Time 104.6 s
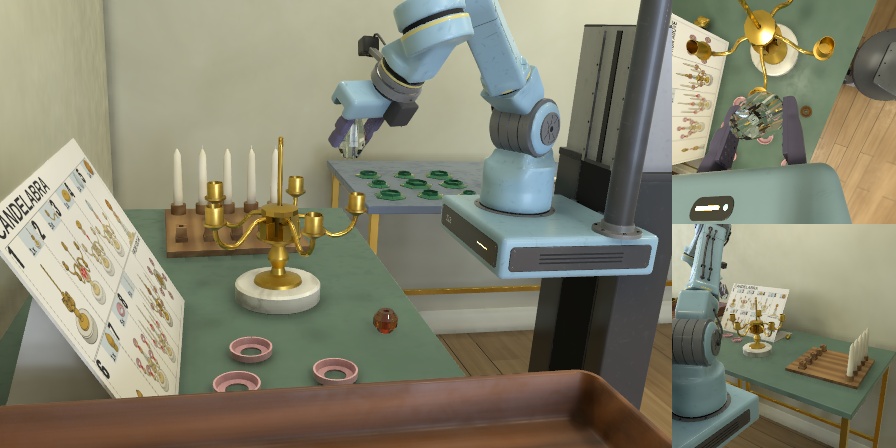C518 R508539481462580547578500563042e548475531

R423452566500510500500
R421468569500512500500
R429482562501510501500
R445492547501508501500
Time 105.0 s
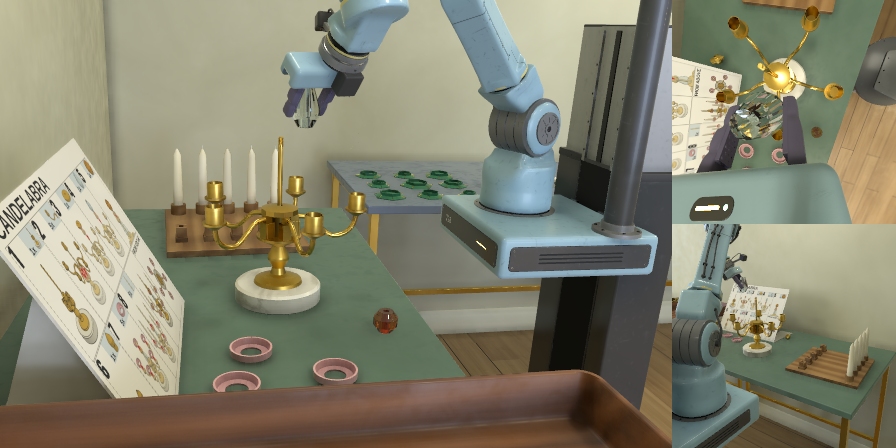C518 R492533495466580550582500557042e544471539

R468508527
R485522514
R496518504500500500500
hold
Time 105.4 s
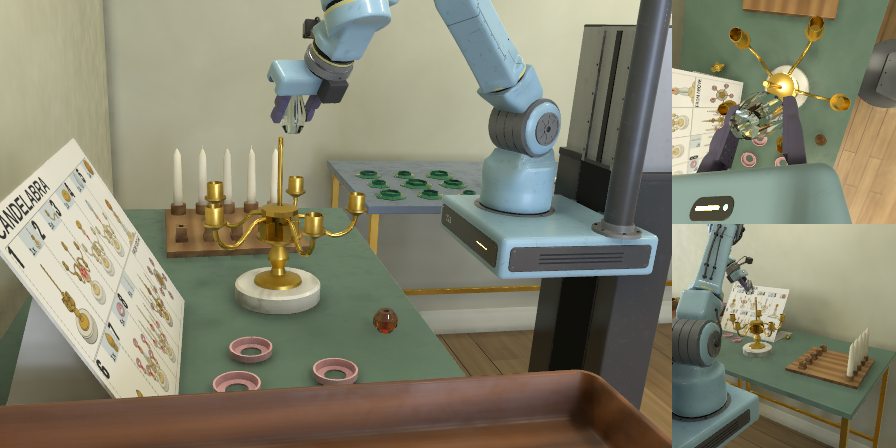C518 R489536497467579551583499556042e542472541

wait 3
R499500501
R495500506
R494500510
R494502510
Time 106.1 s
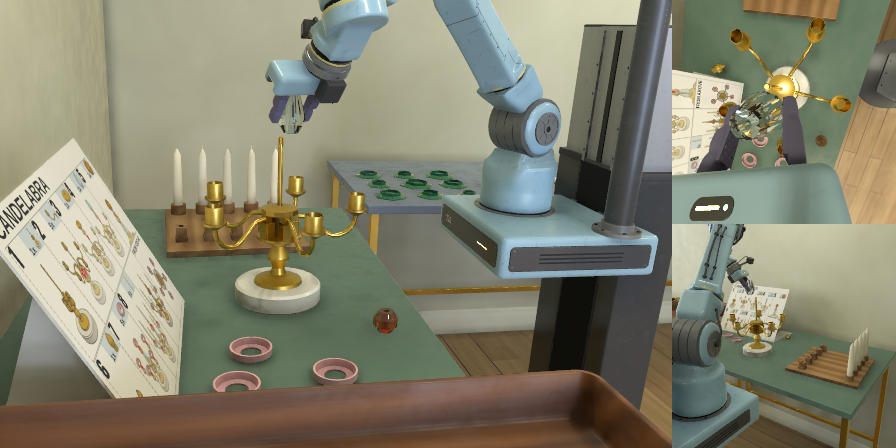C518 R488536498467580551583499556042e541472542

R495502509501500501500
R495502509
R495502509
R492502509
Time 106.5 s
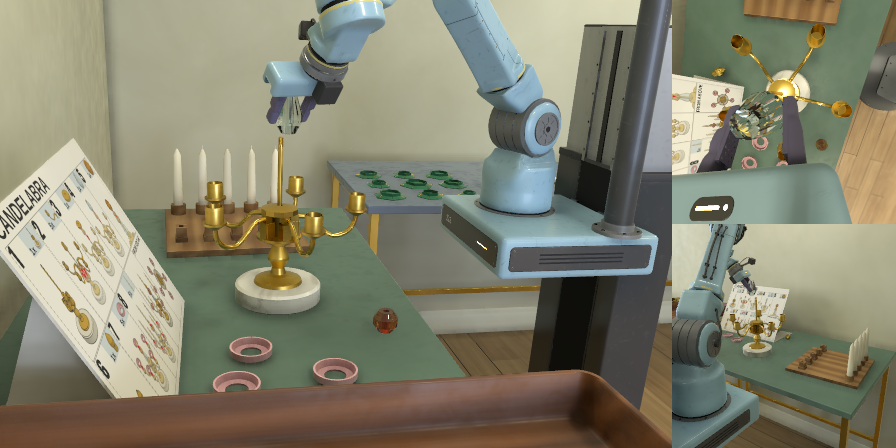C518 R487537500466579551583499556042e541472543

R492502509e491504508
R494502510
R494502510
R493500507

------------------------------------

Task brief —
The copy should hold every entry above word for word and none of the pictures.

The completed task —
Time 104.6 s
C518 R508539481462580547578500563042e548475531

R423452566500510500500
R421468569500512500500
R429482562501510501500
R445492547501508501500
Time 105.0 s
C518 R492533495466580550582500557042e544471539

R468508527
R485522514
R496518504500500500500
hold
Time 105.4 s
C518 R489536497467579551583499556042e542472541

wait 3
R499500501
R495500506
R494500510
R494502510
Time 106.1 s
C518 R488536498467580551583499556042e541472542

R495502509501500501500
R495502509
R495502509
R492502509
Time 106.5 s
C518 R487537500466579551583499556042e541472543

R492502509e491504508
R494502510
R494502510
R493500507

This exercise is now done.